Banks can't see Elon's vision, but they can do that math. That's why the folks here need to relax. It's a new day!
 
I think this is important, and has been overlooked. Tesla are working on new products, significant enough to deserve their own product launch, but Elon won't tell us what they are.

Just none launching this year.

I am hopeful this is a lesson learned from the way-too-soon "introductions" of the Roadster 2, Semi, and CT-- and instead they're going to save new product announcements until they have the major production engineering already figured out, meaning no more multi-year waits between announcement and on-sale.... if so it's a definite improvement overall.

I think the fact they've already got massive backlog demand on existing products with crazy high margins, and a mountain of cash in the bank, gives them easy opportunity to do this as they no longer need flashy new intros way ahead of being ready.


I don’t think Tesla can just choose to claim the tax allowance whenever it suits them to smooth out earnings. IIRC it would be up to their auditors to agree when it meets the requirements, which I don’t think can be done from a conservative viewpoint yet.

AFAIK the only requirement is they think it more likely than not they will remain profitable going forward.

Which seems pretty darn likely to everyone but Gordon.


It's not about your nine neighbours.

It's about your 900 neighbours, who will decide that instead of driving their kids to school themselves, they just call a robocab.

And then decide that having 2 cars on the driveway is stupid, so sell one (or put one in as a robocab) and have mom drive to work in a robocab.

And then decide that the single family car is quite expensive to just park on the driveway, and sell it and then also dad uses a robocab to go to work.

We won't end up in 5 years at the last step, but it might go quicker than 20 years.


See, NYC has insane cost to owning your own car. And fantastic public transit that nearly always gets you there significantly faster. Plus a ton of cabs and ubers if you really want to be in a car.

And yet nearly 50% of the population own at least 1 car.


So this has me with a lot of trouble buying the idea 9 out of 10 folks in all the other places it's much easier and cheaper to own your own car will just stop owning cars nationwide with robotaxis.

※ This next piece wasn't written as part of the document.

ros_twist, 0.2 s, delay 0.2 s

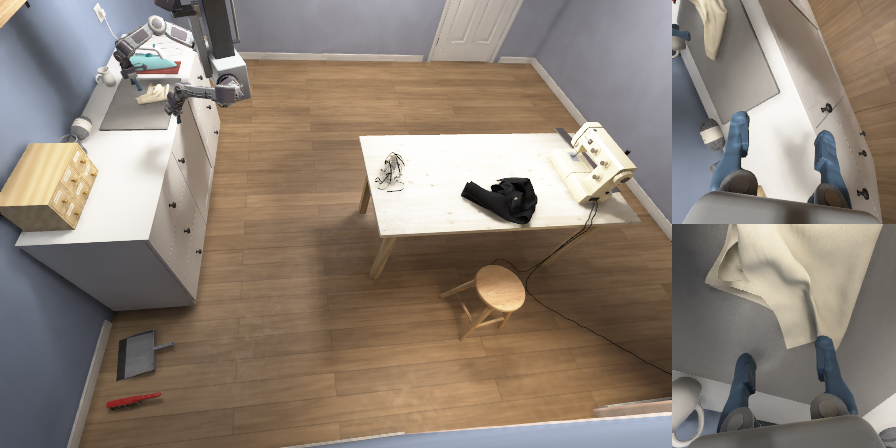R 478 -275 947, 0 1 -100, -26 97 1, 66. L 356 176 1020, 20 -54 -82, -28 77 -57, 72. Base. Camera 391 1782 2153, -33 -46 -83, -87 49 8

The only thing on your list I find likely is a fair # of 2-3 car households might drop down to 1 or 2 (depending on needs and household size)

I certainly expect RTs, once common, safe, and easily available everywhere, to replace individually owned cars better than 1:1, but find all these 5:1 or 10:1 ratios pretty unrealistic...


I'd like to think this is Elon sandbagging

Really? After that earnings call we're STILL on the "ELON IS SANDBAGGING STUFF" theme?

What, that folks have claimed he was sandbagging on in the last 2 years turned out to be right?

Not Austin opening, not Berlin opening, not 4680 in production, not cybertruck production, not 25k car intro, not S/X refresh, not FSD wide rollout... so what?

Is it nothing? Because I'm pretty sure it's nothing.


Elon himself has told us he generally means exactly what he says-

Elon Musk December 21 2021 said:
I try to be very literal, generally you don't need to read between the lines, just read the lines

Yet folks keep insisting OMG 69 degree people chess secret sandbag messages!